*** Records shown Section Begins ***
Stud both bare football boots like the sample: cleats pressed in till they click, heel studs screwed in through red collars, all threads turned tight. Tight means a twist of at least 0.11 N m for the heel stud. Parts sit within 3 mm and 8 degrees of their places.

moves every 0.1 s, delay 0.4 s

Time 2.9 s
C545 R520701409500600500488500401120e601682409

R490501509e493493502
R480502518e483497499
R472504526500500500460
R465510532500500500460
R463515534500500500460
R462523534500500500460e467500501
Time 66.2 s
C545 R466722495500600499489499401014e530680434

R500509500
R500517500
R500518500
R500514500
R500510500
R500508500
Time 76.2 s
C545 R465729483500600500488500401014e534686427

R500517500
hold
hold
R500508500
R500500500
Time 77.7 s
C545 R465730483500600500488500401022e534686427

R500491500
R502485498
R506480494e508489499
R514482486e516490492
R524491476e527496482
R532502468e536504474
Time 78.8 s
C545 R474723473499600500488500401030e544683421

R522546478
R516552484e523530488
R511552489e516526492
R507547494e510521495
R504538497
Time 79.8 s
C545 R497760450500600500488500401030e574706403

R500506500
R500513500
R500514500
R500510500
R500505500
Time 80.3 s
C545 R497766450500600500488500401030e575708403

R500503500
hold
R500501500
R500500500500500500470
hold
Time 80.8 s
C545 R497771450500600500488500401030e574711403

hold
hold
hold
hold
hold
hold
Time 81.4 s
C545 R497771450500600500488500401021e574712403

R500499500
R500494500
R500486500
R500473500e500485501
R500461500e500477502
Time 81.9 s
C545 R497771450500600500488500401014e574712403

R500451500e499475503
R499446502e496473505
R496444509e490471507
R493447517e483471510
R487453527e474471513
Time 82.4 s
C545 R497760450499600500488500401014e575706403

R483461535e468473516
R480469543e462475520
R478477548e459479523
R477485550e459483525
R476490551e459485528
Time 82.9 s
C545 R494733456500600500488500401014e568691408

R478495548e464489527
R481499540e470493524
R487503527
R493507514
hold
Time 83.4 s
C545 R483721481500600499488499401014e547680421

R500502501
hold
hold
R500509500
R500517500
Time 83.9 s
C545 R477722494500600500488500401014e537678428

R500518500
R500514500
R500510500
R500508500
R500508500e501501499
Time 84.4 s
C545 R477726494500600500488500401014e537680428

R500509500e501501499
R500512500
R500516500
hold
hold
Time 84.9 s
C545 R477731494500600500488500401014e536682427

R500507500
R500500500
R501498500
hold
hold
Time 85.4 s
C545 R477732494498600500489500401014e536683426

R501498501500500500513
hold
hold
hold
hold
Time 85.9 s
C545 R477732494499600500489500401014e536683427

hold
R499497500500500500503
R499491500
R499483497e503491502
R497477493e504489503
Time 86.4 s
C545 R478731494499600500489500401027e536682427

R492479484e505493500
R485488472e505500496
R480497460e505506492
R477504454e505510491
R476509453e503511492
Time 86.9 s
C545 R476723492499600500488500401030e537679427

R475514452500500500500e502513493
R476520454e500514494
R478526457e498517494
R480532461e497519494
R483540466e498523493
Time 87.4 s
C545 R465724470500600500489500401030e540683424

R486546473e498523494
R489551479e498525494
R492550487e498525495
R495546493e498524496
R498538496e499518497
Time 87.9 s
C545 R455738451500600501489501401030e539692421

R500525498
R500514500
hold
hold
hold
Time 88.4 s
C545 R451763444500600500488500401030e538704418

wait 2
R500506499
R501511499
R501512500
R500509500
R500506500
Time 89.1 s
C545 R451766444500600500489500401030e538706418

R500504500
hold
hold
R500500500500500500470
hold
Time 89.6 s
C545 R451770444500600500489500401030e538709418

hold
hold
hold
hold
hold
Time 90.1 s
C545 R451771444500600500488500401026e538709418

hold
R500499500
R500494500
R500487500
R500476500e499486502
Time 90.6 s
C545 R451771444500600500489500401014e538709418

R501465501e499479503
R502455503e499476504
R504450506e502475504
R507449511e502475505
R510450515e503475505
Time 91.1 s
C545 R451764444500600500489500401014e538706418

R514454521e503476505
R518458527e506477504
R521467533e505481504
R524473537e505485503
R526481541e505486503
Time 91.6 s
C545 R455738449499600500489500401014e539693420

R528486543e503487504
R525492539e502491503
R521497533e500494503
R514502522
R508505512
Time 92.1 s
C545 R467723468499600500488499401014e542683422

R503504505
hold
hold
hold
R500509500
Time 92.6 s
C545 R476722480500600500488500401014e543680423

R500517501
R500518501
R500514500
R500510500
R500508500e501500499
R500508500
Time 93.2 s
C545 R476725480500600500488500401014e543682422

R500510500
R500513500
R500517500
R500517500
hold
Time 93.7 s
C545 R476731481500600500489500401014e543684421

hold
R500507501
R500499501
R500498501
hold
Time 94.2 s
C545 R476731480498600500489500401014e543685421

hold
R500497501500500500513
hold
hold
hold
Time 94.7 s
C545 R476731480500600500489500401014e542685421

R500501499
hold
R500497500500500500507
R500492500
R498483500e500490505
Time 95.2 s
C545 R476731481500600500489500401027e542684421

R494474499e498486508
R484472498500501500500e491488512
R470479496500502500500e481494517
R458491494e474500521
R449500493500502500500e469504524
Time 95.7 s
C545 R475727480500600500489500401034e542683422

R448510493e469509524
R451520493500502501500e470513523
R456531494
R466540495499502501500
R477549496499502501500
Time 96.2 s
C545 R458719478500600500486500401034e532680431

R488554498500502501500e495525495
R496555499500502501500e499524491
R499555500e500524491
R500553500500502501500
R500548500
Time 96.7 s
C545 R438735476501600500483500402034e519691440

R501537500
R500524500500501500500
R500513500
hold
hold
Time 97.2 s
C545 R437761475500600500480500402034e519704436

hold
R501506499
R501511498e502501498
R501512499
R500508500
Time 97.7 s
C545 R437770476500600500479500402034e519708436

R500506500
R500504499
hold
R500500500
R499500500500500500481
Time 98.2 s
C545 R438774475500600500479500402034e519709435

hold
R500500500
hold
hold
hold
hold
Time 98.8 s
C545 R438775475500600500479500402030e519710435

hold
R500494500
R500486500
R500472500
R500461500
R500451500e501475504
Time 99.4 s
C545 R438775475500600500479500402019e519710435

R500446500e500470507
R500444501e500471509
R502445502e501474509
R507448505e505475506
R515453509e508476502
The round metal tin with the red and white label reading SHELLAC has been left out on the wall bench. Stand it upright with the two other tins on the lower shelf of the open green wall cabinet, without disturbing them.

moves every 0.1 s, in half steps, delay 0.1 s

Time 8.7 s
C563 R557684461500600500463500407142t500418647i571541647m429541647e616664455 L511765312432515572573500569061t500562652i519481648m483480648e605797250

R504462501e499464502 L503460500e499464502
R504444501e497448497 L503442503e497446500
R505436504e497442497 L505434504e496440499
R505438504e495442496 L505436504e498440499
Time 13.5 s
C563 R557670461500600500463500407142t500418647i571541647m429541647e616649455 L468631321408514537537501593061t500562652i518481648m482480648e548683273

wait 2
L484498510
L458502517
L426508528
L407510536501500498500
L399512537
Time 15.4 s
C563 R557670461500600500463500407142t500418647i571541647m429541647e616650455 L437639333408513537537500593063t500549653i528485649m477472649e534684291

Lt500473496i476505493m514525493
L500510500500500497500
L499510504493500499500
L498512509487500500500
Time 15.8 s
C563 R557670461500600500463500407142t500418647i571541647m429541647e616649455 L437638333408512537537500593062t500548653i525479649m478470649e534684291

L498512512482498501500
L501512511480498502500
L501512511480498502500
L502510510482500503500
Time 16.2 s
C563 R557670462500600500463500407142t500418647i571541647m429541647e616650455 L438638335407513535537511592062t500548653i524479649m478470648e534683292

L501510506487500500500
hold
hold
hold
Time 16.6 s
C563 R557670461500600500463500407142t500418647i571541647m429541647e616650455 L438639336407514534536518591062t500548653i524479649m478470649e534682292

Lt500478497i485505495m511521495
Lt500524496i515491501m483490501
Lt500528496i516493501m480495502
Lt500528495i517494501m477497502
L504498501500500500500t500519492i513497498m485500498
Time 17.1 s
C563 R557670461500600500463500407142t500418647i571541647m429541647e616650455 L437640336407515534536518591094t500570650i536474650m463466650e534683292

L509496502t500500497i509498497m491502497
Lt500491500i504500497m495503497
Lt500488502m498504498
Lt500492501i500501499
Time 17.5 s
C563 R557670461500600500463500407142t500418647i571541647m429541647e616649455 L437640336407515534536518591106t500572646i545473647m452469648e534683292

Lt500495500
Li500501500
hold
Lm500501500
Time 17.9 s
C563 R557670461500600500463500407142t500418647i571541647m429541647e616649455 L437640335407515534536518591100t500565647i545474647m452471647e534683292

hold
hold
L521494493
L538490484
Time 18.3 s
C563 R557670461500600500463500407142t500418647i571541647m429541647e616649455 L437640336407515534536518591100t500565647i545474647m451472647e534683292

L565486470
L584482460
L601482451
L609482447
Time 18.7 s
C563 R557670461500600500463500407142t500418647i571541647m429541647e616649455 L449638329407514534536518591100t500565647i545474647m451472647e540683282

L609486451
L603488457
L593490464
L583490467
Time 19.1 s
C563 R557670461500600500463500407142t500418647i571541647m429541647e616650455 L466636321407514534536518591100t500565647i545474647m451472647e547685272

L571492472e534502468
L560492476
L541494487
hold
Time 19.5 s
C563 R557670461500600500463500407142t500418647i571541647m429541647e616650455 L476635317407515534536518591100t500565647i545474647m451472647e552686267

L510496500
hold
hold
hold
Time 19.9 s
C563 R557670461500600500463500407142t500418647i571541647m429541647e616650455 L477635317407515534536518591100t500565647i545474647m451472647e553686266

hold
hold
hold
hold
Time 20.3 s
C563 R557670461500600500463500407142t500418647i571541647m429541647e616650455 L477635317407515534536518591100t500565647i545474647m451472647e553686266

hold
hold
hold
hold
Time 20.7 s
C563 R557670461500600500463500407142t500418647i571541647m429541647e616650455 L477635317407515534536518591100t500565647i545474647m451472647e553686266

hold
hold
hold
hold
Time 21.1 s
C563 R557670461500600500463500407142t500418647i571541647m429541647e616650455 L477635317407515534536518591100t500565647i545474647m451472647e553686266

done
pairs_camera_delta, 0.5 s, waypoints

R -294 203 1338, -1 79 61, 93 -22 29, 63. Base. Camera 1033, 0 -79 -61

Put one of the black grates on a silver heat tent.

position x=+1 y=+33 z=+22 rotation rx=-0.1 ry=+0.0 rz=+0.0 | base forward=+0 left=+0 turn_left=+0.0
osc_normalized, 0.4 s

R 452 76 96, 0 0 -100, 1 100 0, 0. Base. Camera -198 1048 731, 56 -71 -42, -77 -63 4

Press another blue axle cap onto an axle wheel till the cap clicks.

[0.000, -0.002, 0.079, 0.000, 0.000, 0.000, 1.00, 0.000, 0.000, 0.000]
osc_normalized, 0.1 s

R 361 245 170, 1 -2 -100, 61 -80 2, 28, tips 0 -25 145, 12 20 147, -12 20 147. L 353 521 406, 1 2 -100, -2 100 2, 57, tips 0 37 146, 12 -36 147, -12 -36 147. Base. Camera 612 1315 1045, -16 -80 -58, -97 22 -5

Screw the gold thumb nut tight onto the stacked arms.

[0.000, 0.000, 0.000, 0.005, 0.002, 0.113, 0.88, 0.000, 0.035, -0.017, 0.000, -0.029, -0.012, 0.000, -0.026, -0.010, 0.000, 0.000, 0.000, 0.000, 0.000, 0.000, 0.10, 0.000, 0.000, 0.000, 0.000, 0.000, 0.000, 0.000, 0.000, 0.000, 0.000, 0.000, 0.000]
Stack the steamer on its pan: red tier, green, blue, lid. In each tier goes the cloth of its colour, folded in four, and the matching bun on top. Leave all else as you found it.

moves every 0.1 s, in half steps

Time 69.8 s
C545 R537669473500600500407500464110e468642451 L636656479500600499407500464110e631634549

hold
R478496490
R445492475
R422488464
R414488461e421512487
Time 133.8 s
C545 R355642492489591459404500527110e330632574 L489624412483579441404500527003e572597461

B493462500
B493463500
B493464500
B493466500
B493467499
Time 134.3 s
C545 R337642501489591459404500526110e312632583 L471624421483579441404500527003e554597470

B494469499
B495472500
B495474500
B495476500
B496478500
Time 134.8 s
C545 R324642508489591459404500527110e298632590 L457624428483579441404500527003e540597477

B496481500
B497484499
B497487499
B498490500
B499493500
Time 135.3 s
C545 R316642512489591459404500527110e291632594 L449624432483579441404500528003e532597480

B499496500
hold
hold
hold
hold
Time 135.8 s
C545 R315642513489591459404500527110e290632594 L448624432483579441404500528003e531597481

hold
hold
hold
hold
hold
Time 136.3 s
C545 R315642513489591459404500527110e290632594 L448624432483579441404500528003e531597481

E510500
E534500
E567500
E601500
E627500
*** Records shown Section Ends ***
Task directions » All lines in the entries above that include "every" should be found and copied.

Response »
moves every 0.1 s, delay 0.4 s
moves every 0.1 s, in half steps, delay 0.1 s
moves every 0.1 s, in half steps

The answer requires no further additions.